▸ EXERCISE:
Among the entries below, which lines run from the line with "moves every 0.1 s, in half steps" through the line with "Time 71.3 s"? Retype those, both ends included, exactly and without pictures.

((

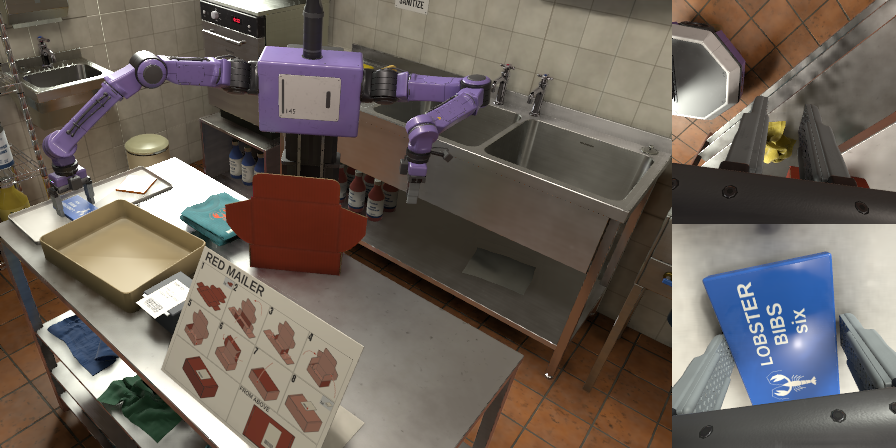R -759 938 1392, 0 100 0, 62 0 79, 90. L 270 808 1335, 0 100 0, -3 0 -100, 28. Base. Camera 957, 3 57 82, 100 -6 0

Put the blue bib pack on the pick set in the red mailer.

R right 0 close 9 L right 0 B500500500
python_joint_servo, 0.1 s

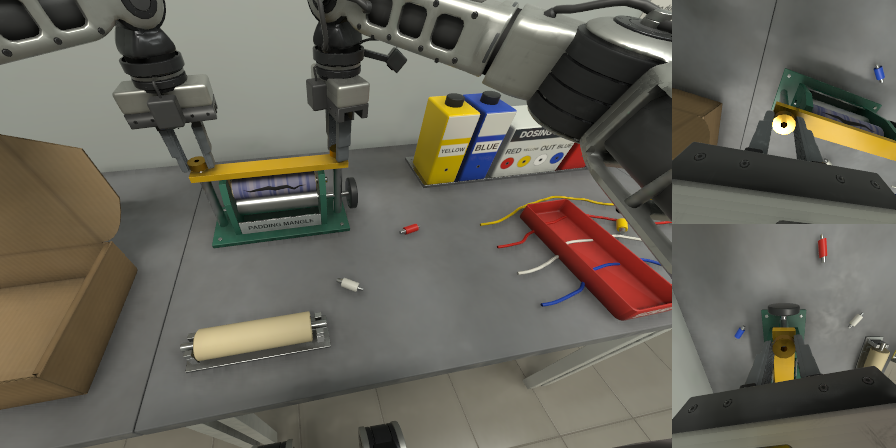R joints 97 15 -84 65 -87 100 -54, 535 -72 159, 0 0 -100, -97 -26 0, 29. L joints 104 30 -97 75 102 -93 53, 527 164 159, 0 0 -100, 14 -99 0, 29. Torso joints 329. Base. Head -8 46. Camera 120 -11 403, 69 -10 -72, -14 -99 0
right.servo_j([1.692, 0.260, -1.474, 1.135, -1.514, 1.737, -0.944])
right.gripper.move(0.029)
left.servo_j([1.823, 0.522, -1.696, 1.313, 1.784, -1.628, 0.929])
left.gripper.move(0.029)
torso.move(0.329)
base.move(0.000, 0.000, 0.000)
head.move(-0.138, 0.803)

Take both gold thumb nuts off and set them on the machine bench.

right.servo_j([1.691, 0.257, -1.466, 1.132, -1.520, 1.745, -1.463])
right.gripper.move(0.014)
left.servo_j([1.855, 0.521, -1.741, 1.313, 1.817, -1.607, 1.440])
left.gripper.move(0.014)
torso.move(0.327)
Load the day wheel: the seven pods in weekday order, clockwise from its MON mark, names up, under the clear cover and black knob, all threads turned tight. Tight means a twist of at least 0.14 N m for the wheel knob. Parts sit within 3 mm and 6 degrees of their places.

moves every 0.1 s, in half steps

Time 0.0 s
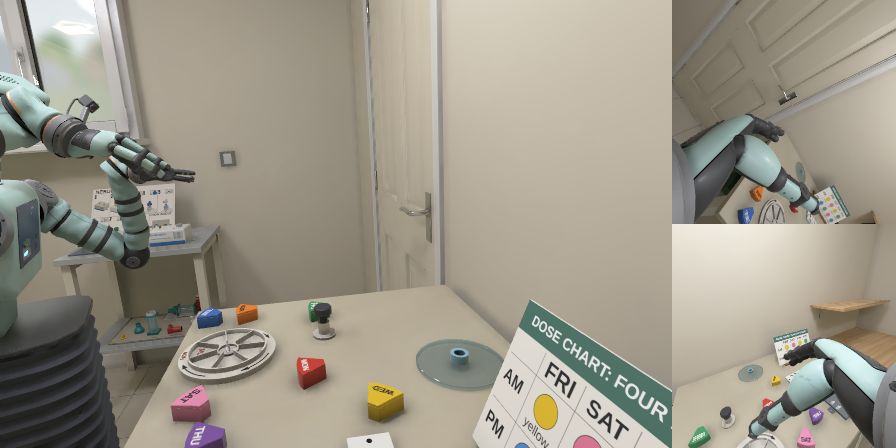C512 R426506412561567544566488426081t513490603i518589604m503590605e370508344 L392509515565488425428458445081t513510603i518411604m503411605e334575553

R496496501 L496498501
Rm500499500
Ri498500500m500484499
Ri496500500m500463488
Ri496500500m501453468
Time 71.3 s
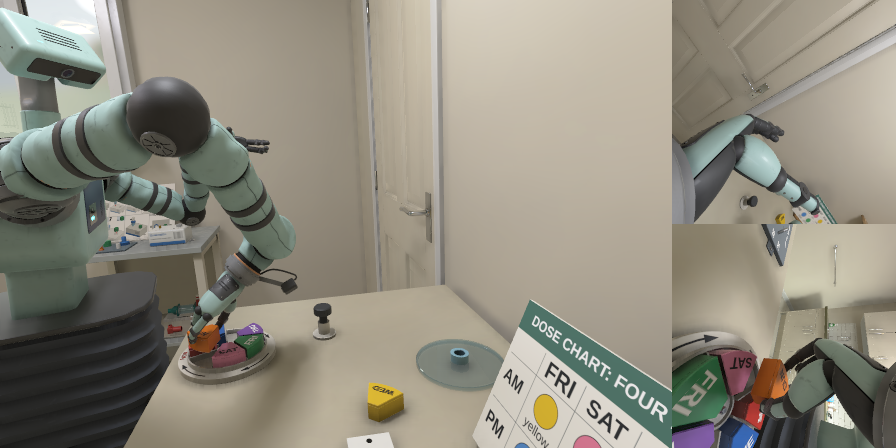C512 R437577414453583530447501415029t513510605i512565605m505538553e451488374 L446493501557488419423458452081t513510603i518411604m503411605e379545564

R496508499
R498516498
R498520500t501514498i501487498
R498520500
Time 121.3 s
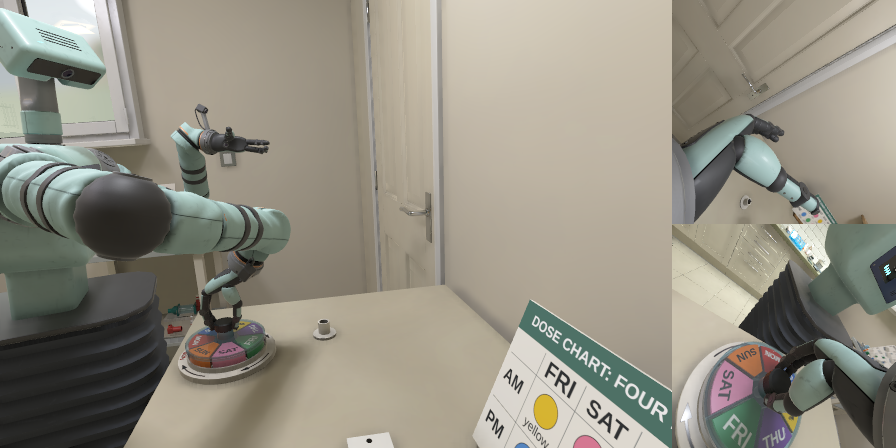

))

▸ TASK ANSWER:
moves every 0.1 s, in half steps

Time 0.0 s
C512 R426506412561567544566488426081t513490603i518589604m503590605e370508344 L392509515565488425428458445081t513510603i518411604m503411605e334575553

R496496501 L496498501
Rm500499500
Ri498500500m500484499
Ri496500500m500463488
Ri496500500m501453468
Time 71.3 s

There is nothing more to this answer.